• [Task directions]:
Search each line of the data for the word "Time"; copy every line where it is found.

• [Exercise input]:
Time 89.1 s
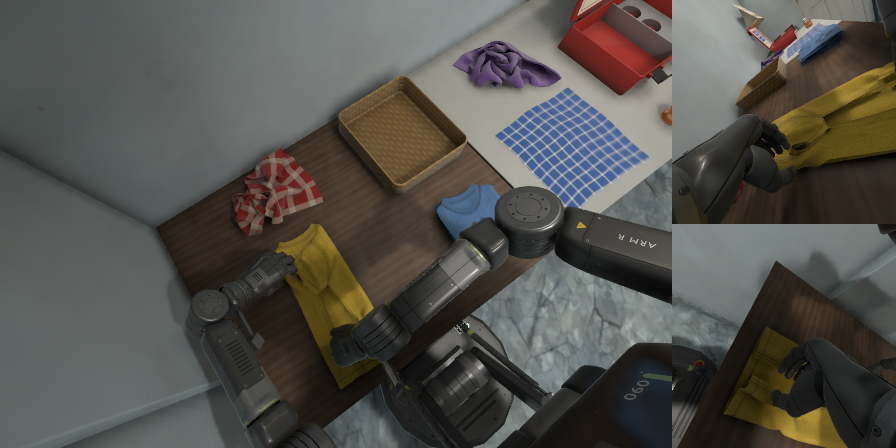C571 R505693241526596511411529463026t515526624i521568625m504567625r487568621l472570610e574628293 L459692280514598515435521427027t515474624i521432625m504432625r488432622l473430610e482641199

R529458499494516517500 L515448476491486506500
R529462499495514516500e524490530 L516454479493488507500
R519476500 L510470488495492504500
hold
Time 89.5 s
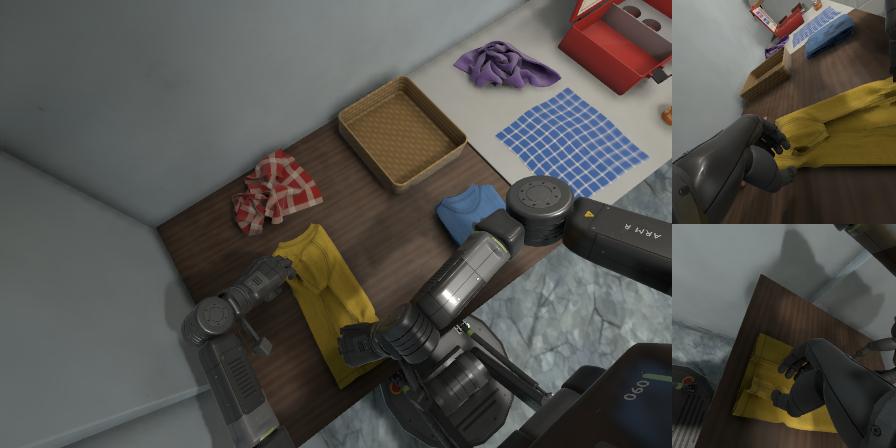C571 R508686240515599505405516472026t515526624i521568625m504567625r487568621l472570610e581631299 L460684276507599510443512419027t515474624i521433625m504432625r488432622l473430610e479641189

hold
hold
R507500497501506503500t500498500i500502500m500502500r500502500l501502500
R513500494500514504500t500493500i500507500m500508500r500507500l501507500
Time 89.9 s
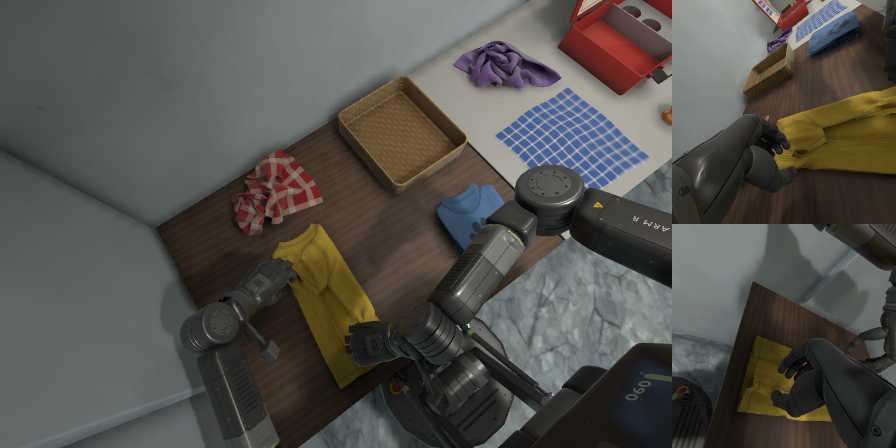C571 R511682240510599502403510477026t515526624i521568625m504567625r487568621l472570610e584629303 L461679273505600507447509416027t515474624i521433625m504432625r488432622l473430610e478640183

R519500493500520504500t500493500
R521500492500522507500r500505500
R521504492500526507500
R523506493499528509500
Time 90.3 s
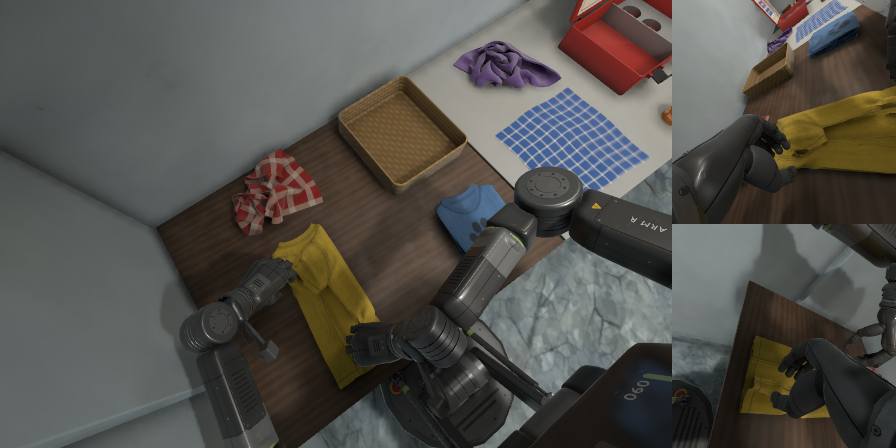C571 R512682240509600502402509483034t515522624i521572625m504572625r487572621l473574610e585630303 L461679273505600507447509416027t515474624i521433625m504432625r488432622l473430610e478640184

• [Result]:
Time 89.1 s
Time 89.5 s
Time 89.9 s
Time 90.3 s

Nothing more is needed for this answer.